First Steps in Responding to an IRS Notice

In the last two years, many taxpayers have received notices from the Internal Revenue Service (IRS) that have left them scratching their heads. A taxpayer may receive a notice demanding the payment of tax even though a check was timely mailed when the return was filed. Or the IRS may inform a taxpayer that its return can not be processed because the IRS has the taxpayer classified as a different entity even though an entity classification election was timely filed. Whatever kind of notice a taxpayer receives, there are some basic steps that should be taken upon receipt to determine the problem and come up with a resolution.

Begin by Reading the IRS Notice

While it seems obvious that a notice should be read to figure out what it means, IRS notices can be notoriously long and often unnecessarily verbose. If you sort through the generic language, however, you should find the year at issue, the type of tax return filed, and the type of any penalties assessed.

Depending on the issue at hand, it can be many months, and even a couple of years, before a notice is received for a particular tax period. Therefore, finding out the year to which the notice relates is always the first step. This should be located near the top of the letter, either in the top right in small type, or in the middle with the taxpayer’s information such as name and employee identification number (EIN).

The type of tax return at issue should also be listed on the notice, often near the year. Because most taxpayers file multiple kinds of returns including income, employment, unemployment, excise, and other taxes, it is crucial to determine which return is the subject of the notice.

Finally, there are multiple penalties the IRS assesses against taxpayers, including the failure to file, pay or deposit, and the steps for resolving the particular penalties is often different depending on the type of penalty at issue. Sometimes a notice will cite the code section(s) that are the basis for the penalty(ies), and sometimes it will simply state what type of penalty is at issue.

Check Payments and Confirm Filings

Many notices are the result of missed or late payments or filings. Once you know the year, return type, and penalty at issue, you should check your own records to determine whether your information matches what the IRS has. For payments, make sure all payments claimed on the return were actually made and debited from your account. Occasionally payments get misapplied, but if you have the amount and date of any payment made, the IRS should be able to track it down in their system, even if it did not go to the account you thought it did.

For filings, confirm that returns were timely mailed or electronically filed. Taxpayers should always send mailings, whether payments, returns, or correspondence, via certified or registered mail or via an IRS  approved private delivery service with tracking capabilities. As long as a taxpayer can prove a return or payment was mailed on time, the IRS should abate any penalties, even if they don’t have the return or payment in their possession. Electronic payments and filings similarly have confirmations, and it is crucial to save these should the need to prove timeliness arrive.

Obtain Account Transcripts

Although notices will generally tell you what the IRS thinks happened, it is very helpful to obtain account transcripts in order to determine the exact status of all relevant payments, returns, or other items. Account transcripts are generated for each return period, so annual tax returns will have a separate transcript for each year, quarterly tax returns will have separate transcripts for each quarter, etc. Obtaining account transcripts for each year, return, and/or penalty at issue will help you see where all payments, returns, and other items have posted. For example, you may see that the IRS posted your payment mailed on April 15 with a date of May 1. With proof of timely mailing, any penalty related to the purported late payment can easily be removed.

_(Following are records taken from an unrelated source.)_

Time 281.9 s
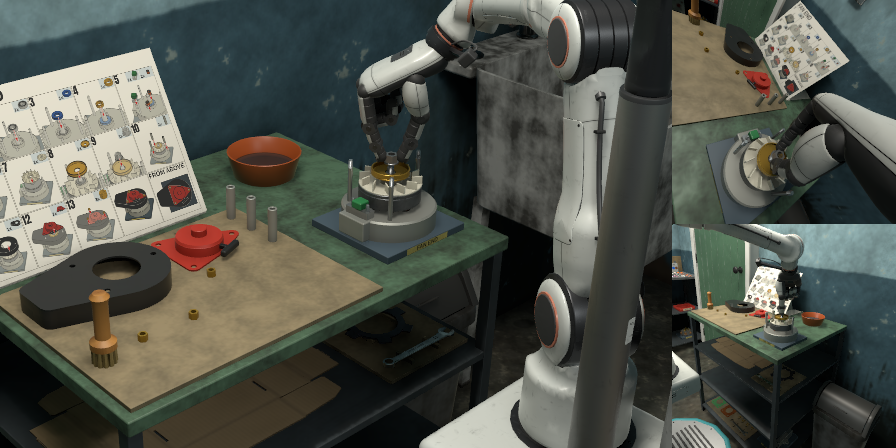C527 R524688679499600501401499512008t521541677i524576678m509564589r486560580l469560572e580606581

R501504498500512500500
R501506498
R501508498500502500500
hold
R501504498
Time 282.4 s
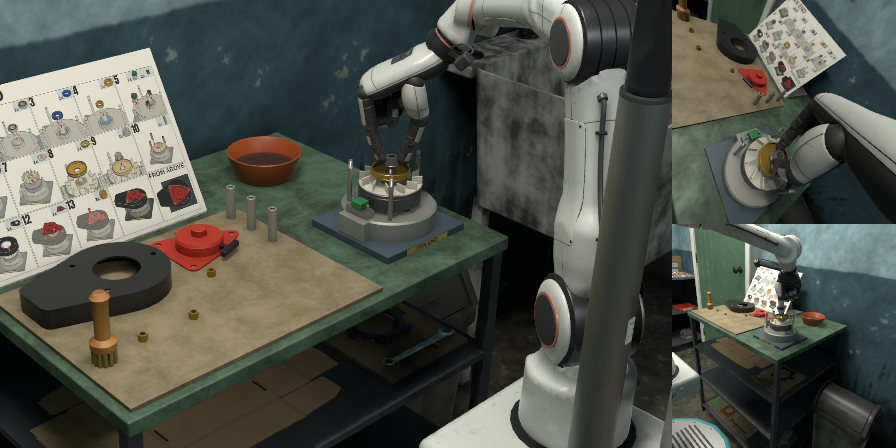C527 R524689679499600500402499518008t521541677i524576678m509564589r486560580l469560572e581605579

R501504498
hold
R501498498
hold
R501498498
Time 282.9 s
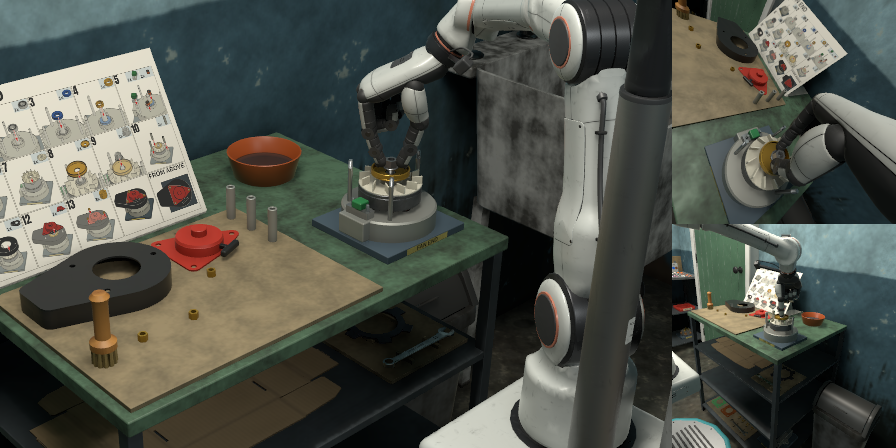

Account transcripts can be obtained either over the phone by calling the IRS or online through the IRS’ transcript delivery service, as long as you have a registered online account. If seeking a transcript for another taxpayer (e.g., child, parent, business, trust), unless you are a person authorized to obtain tax information on behalf of this other taxpayer, you will probably need a Power of Attorney, Form 2848, to request account transcripts.  You can also sign Form 2848 to authorize your tax advisor to interact with the IRS on your behalf to obtain your account transcript and work to resolve the notice issue.

Talk to Your Tax Advisor

Once you have read the notice to figure out what the IRS thinks has happened, gone through your records to determine what you think happened, and obtained account transcripts to confirm the relevant information, it is time to have a conversation with your Cherry Bekaert tax advisor to figure out the next steps. While many penalties have similar defenses, there are many specifics that need to be ironed out in order to determine the best way to proceed.